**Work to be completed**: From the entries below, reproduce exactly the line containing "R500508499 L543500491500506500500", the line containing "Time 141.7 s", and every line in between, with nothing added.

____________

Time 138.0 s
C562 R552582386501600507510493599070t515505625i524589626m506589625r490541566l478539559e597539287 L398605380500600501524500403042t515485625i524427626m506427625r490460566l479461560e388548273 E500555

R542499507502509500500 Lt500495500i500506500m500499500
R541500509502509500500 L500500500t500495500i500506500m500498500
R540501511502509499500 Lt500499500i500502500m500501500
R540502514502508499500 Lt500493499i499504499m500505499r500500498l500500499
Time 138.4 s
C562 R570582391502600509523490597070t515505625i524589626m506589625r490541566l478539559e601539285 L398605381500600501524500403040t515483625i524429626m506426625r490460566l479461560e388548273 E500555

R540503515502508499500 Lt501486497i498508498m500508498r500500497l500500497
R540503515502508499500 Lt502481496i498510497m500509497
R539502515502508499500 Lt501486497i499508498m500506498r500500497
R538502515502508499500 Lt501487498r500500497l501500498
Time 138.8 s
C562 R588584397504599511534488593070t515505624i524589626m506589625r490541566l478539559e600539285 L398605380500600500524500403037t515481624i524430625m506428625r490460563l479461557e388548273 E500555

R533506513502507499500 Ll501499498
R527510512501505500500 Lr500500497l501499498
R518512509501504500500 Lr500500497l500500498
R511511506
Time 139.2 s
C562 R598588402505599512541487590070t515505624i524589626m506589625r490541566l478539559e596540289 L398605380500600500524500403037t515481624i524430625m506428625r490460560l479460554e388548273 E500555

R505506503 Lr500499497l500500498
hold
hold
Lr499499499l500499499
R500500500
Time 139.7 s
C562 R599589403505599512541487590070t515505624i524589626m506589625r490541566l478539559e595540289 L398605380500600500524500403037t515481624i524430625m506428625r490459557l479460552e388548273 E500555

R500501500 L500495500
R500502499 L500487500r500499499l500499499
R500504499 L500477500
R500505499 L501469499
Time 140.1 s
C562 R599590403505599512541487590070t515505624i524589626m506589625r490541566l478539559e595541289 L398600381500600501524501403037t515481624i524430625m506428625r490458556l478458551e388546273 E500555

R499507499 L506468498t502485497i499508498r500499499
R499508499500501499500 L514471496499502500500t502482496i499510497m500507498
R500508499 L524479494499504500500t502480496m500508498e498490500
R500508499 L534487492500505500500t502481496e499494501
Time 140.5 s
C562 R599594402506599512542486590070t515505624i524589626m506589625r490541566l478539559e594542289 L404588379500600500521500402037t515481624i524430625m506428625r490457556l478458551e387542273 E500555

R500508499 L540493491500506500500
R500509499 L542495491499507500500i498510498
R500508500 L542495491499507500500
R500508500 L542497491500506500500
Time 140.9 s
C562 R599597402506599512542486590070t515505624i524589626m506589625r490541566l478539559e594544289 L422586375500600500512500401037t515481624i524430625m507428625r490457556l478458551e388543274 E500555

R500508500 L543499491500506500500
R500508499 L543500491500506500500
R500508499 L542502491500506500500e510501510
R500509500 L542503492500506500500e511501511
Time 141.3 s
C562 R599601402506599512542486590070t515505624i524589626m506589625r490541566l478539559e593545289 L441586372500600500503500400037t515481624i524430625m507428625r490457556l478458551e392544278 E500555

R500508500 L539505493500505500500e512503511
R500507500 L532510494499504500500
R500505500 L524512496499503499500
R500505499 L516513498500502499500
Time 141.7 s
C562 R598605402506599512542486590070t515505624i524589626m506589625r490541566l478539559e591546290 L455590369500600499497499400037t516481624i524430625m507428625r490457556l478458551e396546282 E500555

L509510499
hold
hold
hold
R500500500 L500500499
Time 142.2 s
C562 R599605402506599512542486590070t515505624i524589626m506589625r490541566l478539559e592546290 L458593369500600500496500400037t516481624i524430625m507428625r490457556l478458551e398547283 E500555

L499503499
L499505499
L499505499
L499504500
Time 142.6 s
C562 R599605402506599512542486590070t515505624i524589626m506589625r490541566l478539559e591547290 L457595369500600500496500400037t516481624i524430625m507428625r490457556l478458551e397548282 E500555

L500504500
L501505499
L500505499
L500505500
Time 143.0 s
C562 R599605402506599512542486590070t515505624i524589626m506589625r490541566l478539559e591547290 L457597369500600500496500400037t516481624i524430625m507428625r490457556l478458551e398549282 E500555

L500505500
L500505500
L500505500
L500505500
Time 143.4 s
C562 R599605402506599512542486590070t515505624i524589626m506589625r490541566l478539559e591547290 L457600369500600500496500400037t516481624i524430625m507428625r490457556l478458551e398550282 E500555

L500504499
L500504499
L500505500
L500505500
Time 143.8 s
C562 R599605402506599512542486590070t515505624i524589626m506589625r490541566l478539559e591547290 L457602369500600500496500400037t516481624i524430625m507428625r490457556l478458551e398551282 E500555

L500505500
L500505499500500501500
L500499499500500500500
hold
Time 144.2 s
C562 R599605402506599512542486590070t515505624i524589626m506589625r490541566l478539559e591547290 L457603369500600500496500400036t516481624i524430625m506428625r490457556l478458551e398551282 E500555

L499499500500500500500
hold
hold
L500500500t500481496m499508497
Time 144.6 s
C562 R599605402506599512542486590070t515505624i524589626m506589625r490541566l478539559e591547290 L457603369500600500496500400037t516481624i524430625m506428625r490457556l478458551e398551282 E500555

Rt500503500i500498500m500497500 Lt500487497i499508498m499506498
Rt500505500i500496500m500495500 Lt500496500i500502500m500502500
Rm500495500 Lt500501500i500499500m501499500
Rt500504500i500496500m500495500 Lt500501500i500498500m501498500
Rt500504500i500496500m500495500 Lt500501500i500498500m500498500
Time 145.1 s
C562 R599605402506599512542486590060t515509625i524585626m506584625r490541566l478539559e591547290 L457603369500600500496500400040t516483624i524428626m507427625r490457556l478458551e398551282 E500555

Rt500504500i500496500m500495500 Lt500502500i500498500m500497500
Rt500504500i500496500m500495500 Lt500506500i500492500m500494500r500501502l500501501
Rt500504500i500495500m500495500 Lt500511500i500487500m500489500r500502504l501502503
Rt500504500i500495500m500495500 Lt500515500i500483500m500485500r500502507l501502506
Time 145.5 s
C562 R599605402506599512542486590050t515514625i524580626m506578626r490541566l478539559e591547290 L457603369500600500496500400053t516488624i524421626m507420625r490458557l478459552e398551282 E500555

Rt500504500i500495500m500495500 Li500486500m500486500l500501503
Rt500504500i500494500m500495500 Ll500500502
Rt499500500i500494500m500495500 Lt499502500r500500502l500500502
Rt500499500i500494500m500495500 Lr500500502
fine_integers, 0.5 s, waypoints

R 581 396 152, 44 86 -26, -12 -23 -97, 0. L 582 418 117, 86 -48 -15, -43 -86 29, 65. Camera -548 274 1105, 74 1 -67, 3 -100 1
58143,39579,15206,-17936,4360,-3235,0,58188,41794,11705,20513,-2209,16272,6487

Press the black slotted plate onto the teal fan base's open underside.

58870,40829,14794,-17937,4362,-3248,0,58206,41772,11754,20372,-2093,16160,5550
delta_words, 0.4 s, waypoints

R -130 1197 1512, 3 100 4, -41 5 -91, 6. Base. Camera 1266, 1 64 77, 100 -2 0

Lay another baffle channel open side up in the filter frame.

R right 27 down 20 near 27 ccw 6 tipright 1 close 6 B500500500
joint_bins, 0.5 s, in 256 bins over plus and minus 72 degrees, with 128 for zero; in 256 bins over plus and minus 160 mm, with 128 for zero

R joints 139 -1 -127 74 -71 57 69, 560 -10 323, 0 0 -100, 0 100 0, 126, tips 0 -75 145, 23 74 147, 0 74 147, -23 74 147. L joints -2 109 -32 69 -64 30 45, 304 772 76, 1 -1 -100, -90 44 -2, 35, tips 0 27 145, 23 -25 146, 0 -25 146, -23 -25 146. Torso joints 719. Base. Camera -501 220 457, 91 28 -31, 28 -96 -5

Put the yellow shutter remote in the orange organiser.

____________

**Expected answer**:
R500508499 L543500491500506500500
R500508499 L542502491500506500500e510501510
R500509500 L542503492500506500500e511501511
Time 141.3 s
C562 R599601402506599512542486590070t515505624i524589626m506589625r490541566l478539559e593545289 L441586372500600500503500400037t515481624i524430625m507428625r490457556l478458551e392544278 E500555

R500508500 L539505493500505500500e512503511
R500507500 L532510494499504500500
R500505500 L524512496499503499500
R500505499 L516513498500502499500
Time 141.7 s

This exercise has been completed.